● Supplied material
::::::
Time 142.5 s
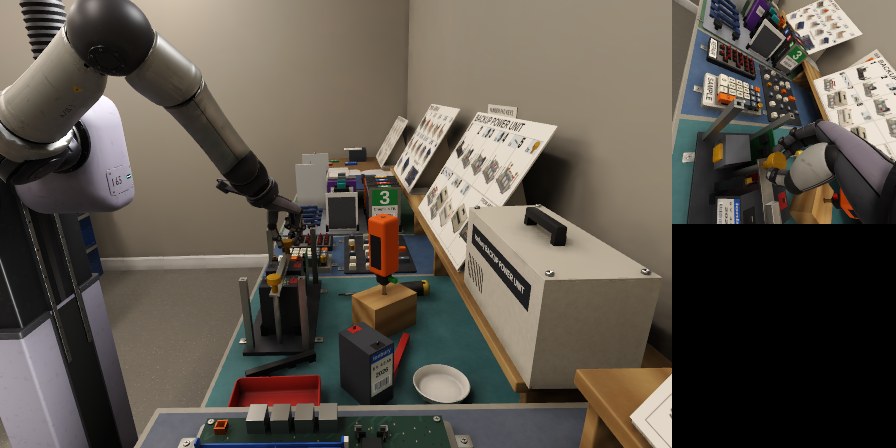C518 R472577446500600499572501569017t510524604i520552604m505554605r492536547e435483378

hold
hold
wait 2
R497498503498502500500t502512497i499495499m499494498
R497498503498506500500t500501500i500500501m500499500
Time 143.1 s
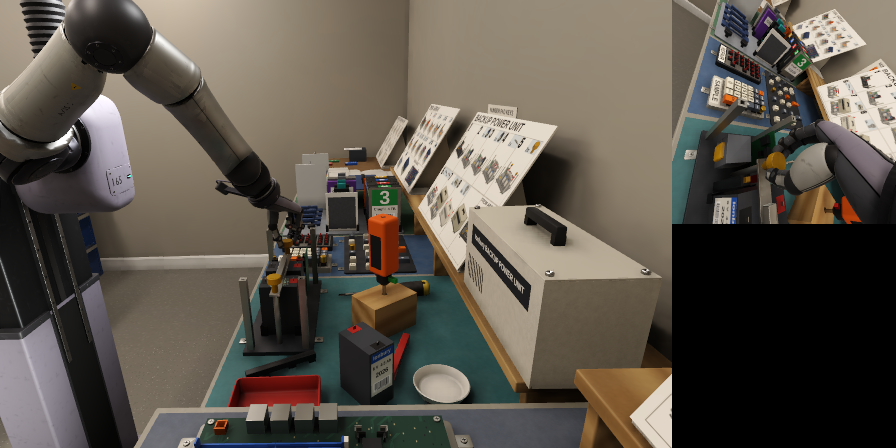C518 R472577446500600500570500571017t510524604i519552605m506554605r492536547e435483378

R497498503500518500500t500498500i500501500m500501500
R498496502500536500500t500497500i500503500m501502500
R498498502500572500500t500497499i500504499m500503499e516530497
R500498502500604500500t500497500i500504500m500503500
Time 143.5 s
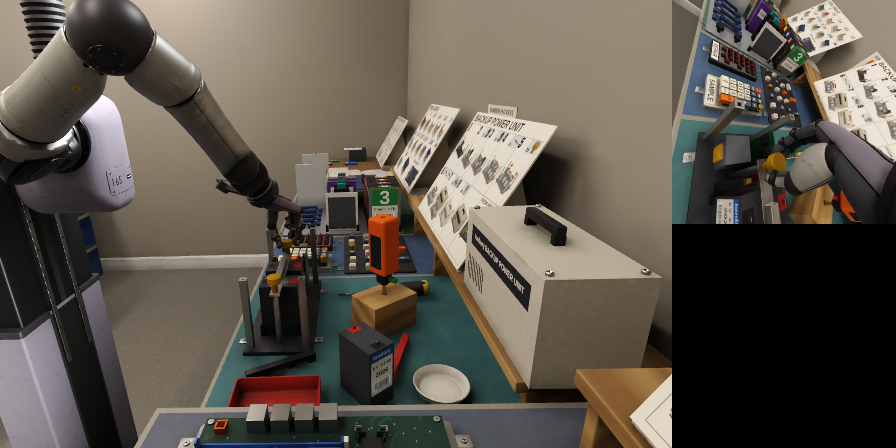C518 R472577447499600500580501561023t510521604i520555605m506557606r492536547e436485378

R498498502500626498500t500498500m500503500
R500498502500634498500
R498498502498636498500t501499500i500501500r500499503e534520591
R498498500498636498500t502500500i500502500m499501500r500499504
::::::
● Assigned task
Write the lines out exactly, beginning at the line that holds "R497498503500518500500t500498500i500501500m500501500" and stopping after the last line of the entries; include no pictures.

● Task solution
R497498503500518500500t500498500i500501500m500501500
R498496502500536500500t500497500i500503500m501502500
R498498502500572500500t500497499i500504499m500503499e516530497
R500498502500604500500t500497500i500504500m500503500
Time 143.5 s
C518 R472577447499600500580501561023t510521604i520555605m506557606r492536547e436485378

R498498502500626498500t500498500m500503500
R500498502500634498500
R498498502498636498500t501499500i500501500r500499503e534520591
R498498500498636498500t502500500i500502500m499501500r500499504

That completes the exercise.